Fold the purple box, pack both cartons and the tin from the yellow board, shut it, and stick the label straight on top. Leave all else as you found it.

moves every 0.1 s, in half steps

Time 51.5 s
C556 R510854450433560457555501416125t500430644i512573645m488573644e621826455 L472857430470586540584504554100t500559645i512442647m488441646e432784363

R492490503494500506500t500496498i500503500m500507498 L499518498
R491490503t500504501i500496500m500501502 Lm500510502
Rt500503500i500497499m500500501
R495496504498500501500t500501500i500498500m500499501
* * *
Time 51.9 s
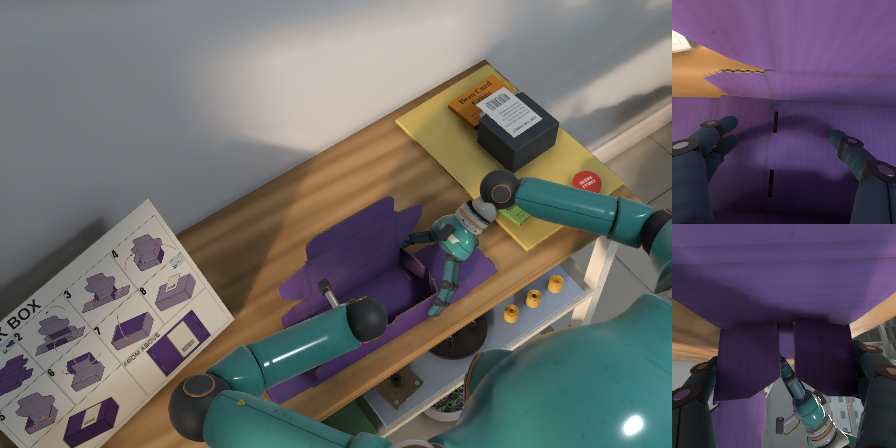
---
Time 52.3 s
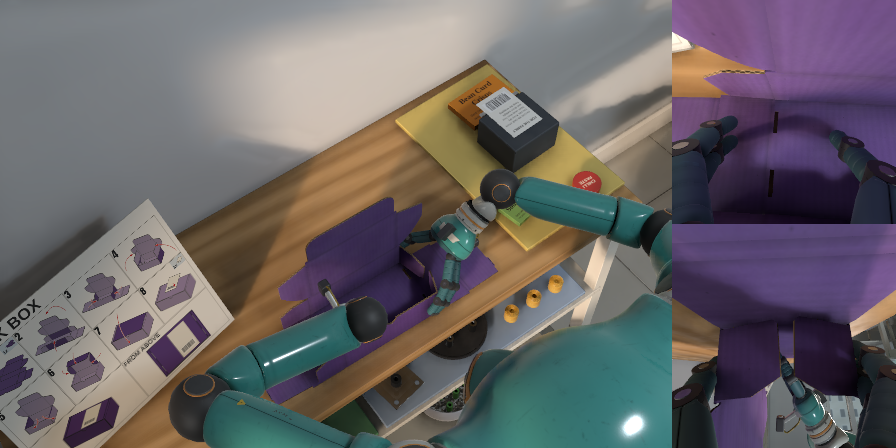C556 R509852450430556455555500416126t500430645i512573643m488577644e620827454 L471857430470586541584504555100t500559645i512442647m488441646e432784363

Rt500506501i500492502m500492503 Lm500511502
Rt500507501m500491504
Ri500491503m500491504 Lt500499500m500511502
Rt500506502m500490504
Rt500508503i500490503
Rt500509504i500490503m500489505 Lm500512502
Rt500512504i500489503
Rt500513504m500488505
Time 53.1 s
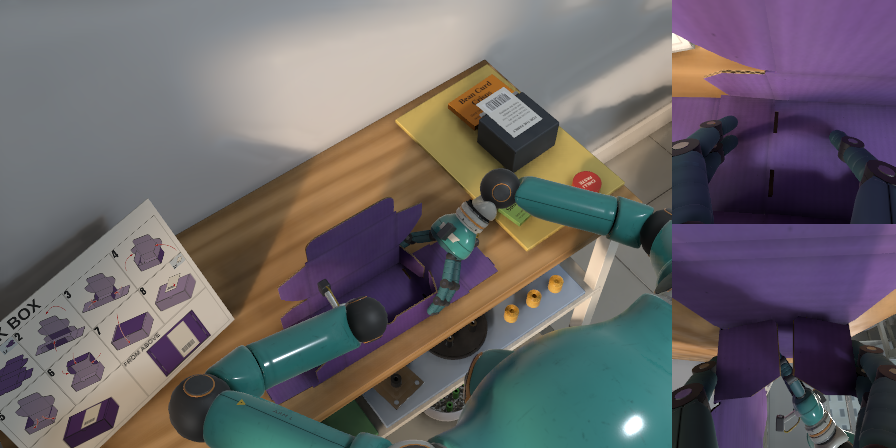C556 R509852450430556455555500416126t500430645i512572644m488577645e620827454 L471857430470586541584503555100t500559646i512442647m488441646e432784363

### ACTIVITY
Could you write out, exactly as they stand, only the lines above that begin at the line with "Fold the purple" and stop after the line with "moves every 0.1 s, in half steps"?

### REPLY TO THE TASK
Fold the purple box, pack both cartons and the tin from the yellow board, shut it, and stick the label straight on top. Leave all else as you found it.

moves every 0.1 s, in half steps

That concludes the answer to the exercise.